The dog thudded to the ground and frantically scooted backward from Jerry Lee toward the safety of the house while blood spurted from its mouth onto the sidewalk stones. It turned and clawed its way back onto the stoop, spraying blood across the concrete and even up along the white siding of the house before it disappeared at last through the open doorway. The woman inside the house screamed.
Jerry Lee crossed to the rock wall and hoisted himself up using Mr. Gatlin’s crutch. The woman, probably Mrs. Crabtree, was still screaming as he jumped from the wall. He limped as fast as he could manage across the littered hillside. His mama would spank him for tearing his new jeans, but that couldn’t be helped. His leg was beginning to feel like fire, and on any other day he would have cried. But there was no time for that now. The Crabtrees might come after him for killing their dog, and if they did, he’d have to lead them far away. He would circle up through the woods above Mulberry Avenue, then sneak down past the Esso station and come up the creek from the other end. He couldn’t let anyone follow him back to the tunnel. Mr. Gatlin might be skittish in the daylight, and if the Crabtrees came around, Mr. Gatlin might disappear. Then the bargain would be broken.

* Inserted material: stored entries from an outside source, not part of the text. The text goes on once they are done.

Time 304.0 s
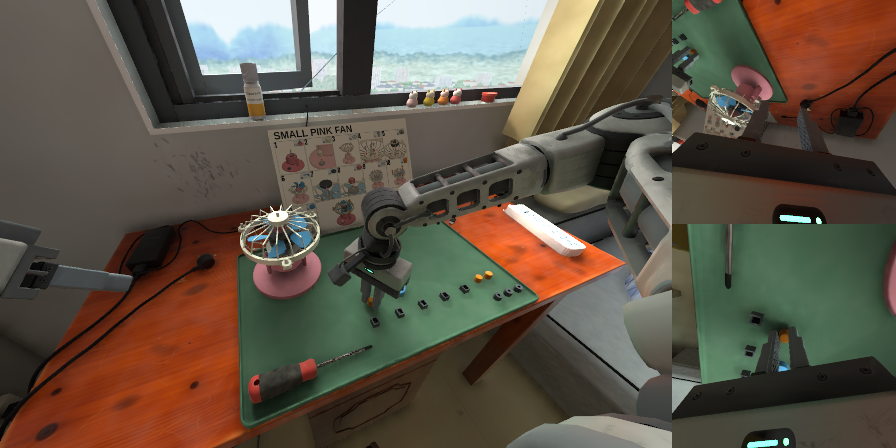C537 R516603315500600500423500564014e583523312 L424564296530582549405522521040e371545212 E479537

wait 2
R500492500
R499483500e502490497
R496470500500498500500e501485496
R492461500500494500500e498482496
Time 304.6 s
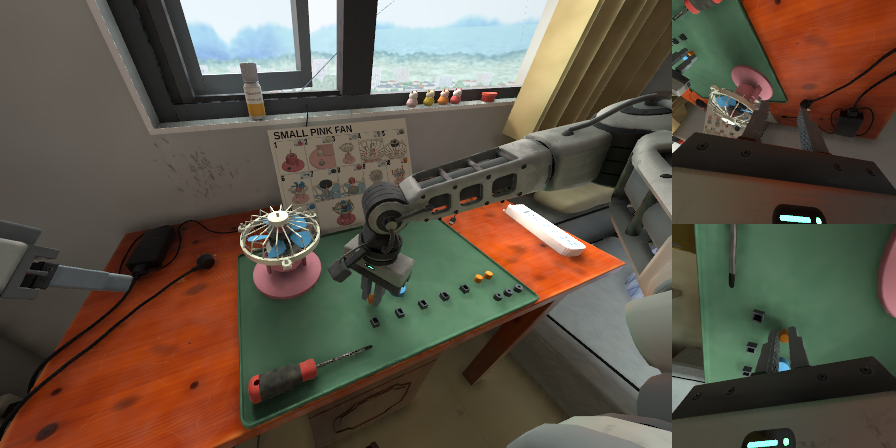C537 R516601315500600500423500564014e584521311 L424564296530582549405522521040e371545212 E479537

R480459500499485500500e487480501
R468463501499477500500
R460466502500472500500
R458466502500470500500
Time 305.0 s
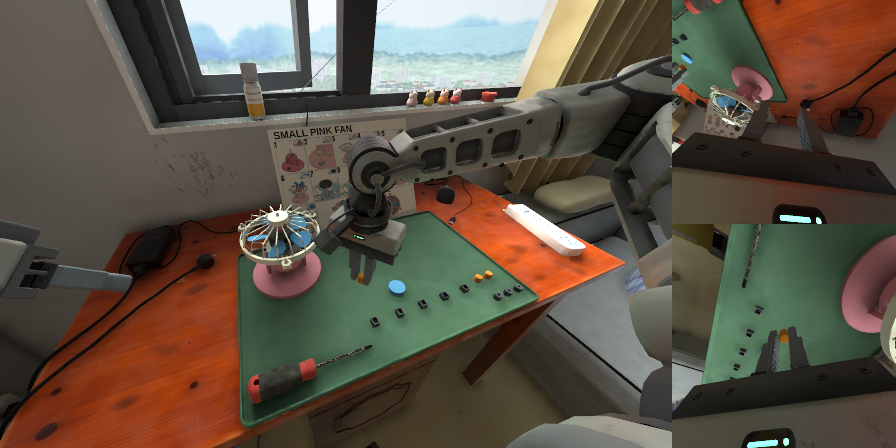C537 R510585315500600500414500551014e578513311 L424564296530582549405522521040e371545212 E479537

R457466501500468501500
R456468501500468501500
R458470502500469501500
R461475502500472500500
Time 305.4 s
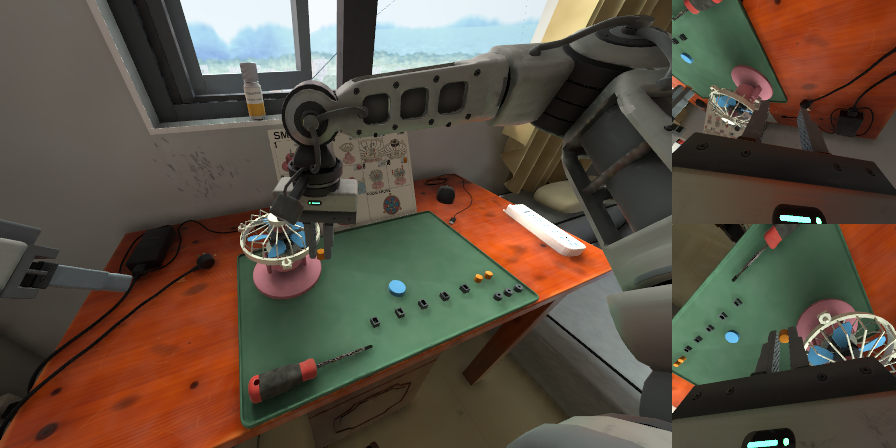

He wondered if dogs could be haints. Maybe Chester’s spirit would track Jerry Lee down, like any dog could, and get back at him in the night.
No. He would bring Mr. Gatlin the perfect crutch, and Mr. Gatlin would protect him from Chester and from everything else, even the Enemy. Jerry Lee had made friends with a haint. He’d never have to be afraid of the dark again.